On 2 July, the House Energy and Commerce Committee released a “manager’s amendment” to H.R. 6, the so-called 21st Century Cures legislation. Among other changes, this latest version of the bill would authorize significant new civil monetary penalties for fraud under a contract, grant, or other agreement through which the Department of Health and Human Services (HHS) provides funding. This latest version of the bill is scheduled to go before the House Rules Committee for approval this week, which is the next step before the bill can proceed to a floor vote by the full House. 
 
We have attached a full redline of the proposed changes for your review and summarize certain key provisions below.
 
Under current law, civil monetary penalties are available for a range of specified misconduct, such as making or causing to be made a false or fraudulent claim to a federal healthcare program, providing remuneration to a government healthcare program beneficiary to influence their selection of provider, or knowingly retaining an overpayment by Medicare or Medicaid. This bill would add the following to the list of actions for which penalties are available under the CMP statute:

  • Knowingly presenting or causing to be presented a false or fraudulent “specified claim” under an HHS contract or grant (up to US$10,000 per claim)
  • Knowingly making, using, or causing to be made or used a false statement, omission, or misrepresentation of material fact in a document required to be submitted to receive or retain funds under an HHS contract or grant (up to US$50,000 per false statement)
  • Knowingly making, using, or causing to be made or used a false record or statement that is material to a false or fraudulent “specified claim” (up to US$50,000 per false record or statement)
  • Knowingly making, using, or causing to be made or used a false record or statement material to an “obligation” to pay or transmit funds or property owed to HHS with respect to an HHS grant or contract (up to US$50,000 per false record or statement)
  • Knowingly concealing or knowingly and improperly avoiding or decreasing an “obligation” to pay or transmit funds or property owed to HHS with respect to an HHS grant or contract (up to US$10,000 per day that person conceals, avoids, decreases)
  • Failing to grant timely access to HHS OIG upon reasonable request for audits or to carry out other statutory functions in matters involving an HHS grant or contract (up to US$15,000 per day that access is not granted)

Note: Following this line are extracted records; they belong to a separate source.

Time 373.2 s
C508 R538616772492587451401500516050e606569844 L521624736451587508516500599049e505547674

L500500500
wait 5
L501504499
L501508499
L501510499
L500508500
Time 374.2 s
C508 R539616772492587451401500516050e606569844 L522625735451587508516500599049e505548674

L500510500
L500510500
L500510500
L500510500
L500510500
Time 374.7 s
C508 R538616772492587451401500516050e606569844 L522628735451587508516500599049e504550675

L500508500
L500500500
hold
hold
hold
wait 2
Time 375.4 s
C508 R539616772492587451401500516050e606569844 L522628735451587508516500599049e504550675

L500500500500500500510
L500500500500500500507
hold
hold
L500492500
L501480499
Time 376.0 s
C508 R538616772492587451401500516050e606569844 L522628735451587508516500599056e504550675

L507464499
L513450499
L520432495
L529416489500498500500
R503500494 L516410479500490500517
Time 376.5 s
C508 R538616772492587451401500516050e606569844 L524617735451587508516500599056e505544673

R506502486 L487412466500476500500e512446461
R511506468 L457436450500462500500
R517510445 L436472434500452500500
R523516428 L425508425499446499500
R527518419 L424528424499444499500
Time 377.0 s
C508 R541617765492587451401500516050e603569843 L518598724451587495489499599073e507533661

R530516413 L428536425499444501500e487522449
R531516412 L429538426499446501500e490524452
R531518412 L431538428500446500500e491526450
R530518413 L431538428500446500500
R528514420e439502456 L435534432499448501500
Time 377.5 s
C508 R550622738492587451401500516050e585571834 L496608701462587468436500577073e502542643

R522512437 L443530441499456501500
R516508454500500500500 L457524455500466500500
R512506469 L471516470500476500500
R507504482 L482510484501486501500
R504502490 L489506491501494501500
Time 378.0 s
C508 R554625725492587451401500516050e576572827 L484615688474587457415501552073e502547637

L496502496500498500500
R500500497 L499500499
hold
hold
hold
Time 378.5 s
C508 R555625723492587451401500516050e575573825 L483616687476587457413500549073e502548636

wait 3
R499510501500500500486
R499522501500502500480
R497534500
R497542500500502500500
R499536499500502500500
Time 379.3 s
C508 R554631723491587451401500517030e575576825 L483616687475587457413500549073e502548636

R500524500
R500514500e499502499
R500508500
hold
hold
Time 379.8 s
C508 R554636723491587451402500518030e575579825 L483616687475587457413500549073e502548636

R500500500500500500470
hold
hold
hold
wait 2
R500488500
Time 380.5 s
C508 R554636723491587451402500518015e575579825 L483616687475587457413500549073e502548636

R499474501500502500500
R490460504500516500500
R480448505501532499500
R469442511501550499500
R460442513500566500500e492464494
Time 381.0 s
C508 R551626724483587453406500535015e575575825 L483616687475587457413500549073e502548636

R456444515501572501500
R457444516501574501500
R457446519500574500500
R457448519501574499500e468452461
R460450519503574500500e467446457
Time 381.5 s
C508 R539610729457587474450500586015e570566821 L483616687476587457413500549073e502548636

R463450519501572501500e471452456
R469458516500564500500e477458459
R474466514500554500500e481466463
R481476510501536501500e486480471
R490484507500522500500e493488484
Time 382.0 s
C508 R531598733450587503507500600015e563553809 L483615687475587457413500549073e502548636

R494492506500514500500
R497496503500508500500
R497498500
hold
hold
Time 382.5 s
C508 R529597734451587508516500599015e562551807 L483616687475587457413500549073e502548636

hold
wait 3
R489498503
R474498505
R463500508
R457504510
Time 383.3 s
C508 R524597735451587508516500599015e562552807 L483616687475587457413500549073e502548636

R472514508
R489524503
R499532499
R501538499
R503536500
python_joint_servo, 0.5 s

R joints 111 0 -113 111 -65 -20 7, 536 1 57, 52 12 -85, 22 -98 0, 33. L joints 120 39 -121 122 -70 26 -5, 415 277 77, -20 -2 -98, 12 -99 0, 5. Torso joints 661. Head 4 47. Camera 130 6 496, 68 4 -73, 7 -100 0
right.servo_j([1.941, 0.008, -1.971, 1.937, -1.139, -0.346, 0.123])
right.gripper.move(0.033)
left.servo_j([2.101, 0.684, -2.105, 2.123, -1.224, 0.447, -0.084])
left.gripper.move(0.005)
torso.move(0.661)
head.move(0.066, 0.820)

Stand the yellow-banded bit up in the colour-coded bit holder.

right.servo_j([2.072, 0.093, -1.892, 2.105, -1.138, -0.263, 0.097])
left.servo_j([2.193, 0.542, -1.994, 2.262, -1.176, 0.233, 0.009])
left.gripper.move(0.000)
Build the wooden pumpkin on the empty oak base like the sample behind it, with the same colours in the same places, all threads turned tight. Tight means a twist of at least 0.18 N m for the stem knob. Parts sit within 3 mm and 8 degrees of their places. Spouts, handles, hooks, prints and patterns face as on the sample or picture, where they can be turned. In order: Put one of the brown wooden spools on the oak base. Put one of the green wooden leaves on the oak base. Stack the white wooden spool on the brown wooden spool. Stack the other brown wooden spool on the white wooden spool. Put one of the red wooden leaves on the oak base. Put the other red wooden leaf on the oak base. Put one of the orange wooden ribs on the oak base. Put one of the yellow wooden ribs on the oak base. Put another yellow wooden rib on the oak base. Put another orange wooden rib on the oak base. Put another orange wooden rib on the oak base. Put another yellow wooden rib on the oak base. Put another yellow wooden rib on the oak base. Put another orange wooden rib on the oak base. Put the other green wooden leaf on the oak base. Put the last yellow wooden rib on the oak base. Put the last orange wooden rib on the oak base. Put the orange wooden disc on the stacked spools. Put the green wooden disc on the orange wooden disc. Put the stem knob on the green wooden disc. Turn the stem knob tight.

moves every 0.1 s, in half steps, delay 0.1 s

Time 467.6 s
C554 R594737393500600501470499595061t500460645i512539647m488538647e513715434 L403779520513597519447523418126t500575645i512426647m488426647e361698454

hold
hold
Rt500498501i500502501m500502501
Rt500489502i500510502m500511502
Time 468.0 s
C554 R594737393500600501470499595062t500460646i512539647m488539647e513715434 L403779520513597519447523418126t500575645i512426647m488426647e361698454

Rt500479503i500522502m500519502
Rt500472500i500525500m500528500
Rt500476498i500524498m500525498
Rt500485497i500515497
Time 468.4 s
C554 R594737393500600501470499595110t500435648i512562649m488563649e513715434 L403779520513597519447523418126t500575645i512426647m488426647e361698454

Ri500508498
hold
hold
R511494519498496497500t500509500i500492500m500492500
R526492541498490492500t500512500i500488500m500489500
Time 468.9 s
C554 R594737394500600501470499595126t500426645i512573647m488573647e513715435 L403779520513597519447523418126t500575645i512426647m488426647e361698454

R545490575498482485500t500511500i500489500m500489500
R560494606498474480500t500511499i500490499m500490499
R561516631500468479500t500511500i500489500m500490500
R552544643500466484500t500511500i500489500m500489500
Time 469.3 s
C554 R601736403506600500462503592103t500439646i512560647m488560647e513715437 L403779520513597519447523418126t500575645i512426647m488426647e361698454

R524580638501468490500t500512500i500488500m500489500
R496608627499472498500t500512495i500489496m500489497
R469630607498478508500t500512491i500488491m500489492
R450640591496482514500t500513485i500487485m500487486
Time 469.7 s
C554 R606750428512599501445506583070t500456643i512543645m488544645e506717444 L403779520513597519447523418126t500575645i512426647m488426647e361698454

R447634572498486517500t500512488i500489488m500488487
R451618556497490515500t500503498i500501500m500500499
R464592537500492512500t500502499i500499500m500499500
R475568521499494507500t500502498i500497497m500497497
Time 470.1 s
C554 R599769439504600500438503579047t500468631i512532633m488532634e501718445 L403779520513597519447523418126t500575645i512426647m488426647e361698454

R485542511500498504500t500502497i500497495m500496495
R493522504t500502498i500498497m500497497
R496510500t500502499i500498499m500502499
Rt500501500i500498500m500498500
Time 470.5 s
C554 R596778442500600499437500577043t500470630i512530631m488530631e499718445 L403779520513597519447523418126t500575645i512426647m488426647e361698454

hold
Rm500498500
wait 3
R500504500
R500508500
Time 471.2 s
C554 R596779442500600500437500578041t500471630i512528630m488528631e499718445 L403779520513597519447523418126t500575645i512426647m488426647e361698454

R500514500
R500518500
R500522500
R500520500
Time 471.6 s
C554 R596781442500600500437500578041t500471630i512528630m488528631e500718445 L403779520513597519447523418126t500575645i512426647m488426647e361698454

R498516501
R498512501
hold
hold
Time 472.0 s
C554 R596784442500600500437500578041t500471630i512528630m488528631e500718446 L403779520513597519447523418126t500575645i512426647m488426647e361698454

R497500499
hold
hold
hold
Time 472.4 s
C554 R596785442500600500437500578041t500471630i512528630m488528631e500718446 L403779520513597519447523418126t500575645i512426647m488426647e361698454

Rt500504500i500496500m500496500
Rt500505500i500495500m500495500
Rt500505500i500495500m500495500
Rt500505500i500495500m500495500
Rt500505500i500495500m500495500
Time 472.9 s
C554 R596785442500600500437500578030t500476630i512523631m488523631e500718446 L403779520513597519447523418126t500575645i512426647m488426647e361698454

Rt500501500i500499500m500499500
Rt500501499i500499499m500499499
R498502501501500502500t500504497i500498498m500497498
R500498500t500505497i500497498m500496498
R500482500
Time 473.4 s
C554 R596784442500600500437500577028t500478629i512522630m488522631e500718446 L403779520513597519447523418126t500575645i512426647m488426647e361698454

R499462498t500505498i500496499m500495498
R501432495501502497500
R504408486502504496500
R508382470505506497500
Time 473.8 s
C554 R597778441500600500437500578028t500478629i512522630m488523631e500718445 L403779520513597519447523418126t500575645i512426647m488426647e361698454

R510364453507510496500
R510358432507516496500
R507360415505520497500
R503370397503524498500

In addition to the specified money penalties, the bill would authorize the government to impose an “assessment” for all but the last of the specified actions above, which would be imposed “in lieu of damages” sustained by the federal or state government. Depending on the nature of the violation, a person who violates one of the provisions above would be required to pay an assessment of:

  • three times the amount claimed, in cases that involve a “specified claim”
  • three times the amount of HHS funds or property at issue, in cases involving receiving or retaining or failing to pay or transmit funds or property under an HHS grant or contract

The legislative language does not make clear what it means for persons to be subject to these assessments “in lieu of” damages. Note in addition that the bill would authorize the federal government to credit some or all of the specified money penalties and/or assessments to the HHS OIG as reimbursement for the costs of conducting investigations and audits with respect to the misconduct described above.
 
The bill also would authorize HHS to exclude a person who violates any of the new CMP provisions from participation in federal healthcare programs, and to direct state agencies to exclude the person from participation in state healthcare programs. 
 
Finally, note that the proposed bill would define a number of key terms broadly. Most notably:

  • A “specified claim” would be defined to mean “any application, request, or demand under a grant, contract, or other agreement for money or property” that is “presented or caused to be presented to an officer, employee, or agent” of HHS or a specified state agency, or that is “made to a contractor, grantee, or any other recipient if the money or property is to be spent or used on the Department’s behalf or to advance a Department program or interest,” and HHS either provides or reimburses the contractor/recipient for the funds requested or demanded. (The definition does, however, exclude “claims” as defined in the current CMP statute, which covers applications for payment for items or services under a federal healthcare program.)
  • An “obligation” would be defined to mean “an established duty, whether or not fixed, arising from an express or implied contractual, grantor-grantee, or licensor-licensee relationship, for a fee-based or similar relationship, from statute or regulation, or from the retention of any overpayment.”
  • “Material” would be defined to mean “having a natural tendency to influence, or be capable of influencing, the payment or receipt of money or property.”

However, these definitions would apply only to the proposed new CMP provisions and not to existing provisions of the CMP statute or other federal statutes.